Pourtant, les scènes avec les Cheyennes, avec une prétention documentaire appuyée sur les mœurs indiennes, paraissent historiquement ou ethnologiquement plus authentiques, bien que le reste puisse insinuer le doute. Au moins sur le plan narratif, le simple fait de montrer les deux côtés offrait, à l'époque de la sortie du film, une impression de profondeur dont j'avais sans doute gardé le souvenir. On a vu d'autres films plus documentés depuis. J'ai une tendresse particulière pour Little Big Man (1970), bien qu'il joue aussi sur les deux tableaux, ethnologique et parodique. Les violences y sont plus réalistes. C'est vrai aussi surtout de Soldat bleu (1970). Les voir à l'époque marquait les esprits par contraste aux violences euphémisées des films précédents.

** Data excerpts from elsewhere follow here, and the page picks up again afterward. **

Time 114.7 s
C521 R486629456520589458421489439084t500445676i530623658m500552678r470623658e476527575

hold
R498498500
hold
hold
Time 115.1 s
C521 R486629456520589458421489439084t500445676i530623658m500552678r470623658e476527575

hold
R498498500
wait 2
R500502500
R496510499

D'une façon générale, les westerns anciens ou récents sont bel et bien fondés de toute façon sur des éléments historiques (guerres indiennes, banditisme, construction du chemin de fer, etc.) et plus spécifiquement quelques épisodes usés jusqu'à la corde. Les premiers films de Sergio Leone, avec le retournement d'un homme de main au service d'un potentat local, correspondent à l'histoire de Billy The Kid à l'épisode de la « guerre du comté de Lincoln. » Les Cheyennes, peut faire penser à l'épisode historique de la « Piste des larmes », qui concerne en fait les Cherokees. Wikipédia indique que les Indiens sont joués par des Navajos dans le film de Ford, outre les rôles cheyennes principaux joués par des Blancs ou des Mexicains.

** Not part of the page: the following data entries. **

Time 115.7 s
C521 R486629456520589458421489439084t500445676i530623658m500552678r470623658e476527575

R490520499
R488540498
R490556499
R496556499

Le vrai problème de la fiction est de récupérer des thèmes dans l'air du temps et de broder dessus avec éléments narratifs souvent en forme de clichés. Les libertés que prennent les scénaristes peuvent provoquer alors une certaine perplexité. On peut penser au film de Tarantino qui fait assassiner Hitler dans sa parodie de 12 Salopards. Du coup, on ne sait plus si les éléments qu'on suppose vrais ne sont pas aussi de la fiction. On peut le prendre comme une sorte de test pour distinguer ceux qui repèrent les blagues. Pour les autres, c'est le principe du canular ou des fake news qui fonctionne et qui est reproduit aujourd'hui sur les réseaux sociaux.
On pourrait d'ailleurs reprocher à la veine sanguinolente parodique d'avoir trop prospéré avec les Dents de la mer et autres Massacres à la tronçonneuse. Ce dernier film ayant fortement perturbé le philosophe allemand Peter Sloterdijk, au point d'avoir provoqué chez lui une sorte de mécanisme de défense régressif (vers d'autres clichés, philosophiques évidemment), avec son Règles pour le parc humain (1999), comme je l'ai montré.
Mais la leçon des Cheyennes de Ford est plutôt que la fiction récupère et détourne à peu près tout en appliquant une grille de lecture canonique. Les spectateurs en font ensuite un usage du point de vue partiel qui les arrange, cinéphile, documentaire, moraliste, cynique. Ici, on parle quand même de génocide. On peut créditer John Ford d'avoir tenté d'en montrer un épisode, avec ses moyens hollywoodiens.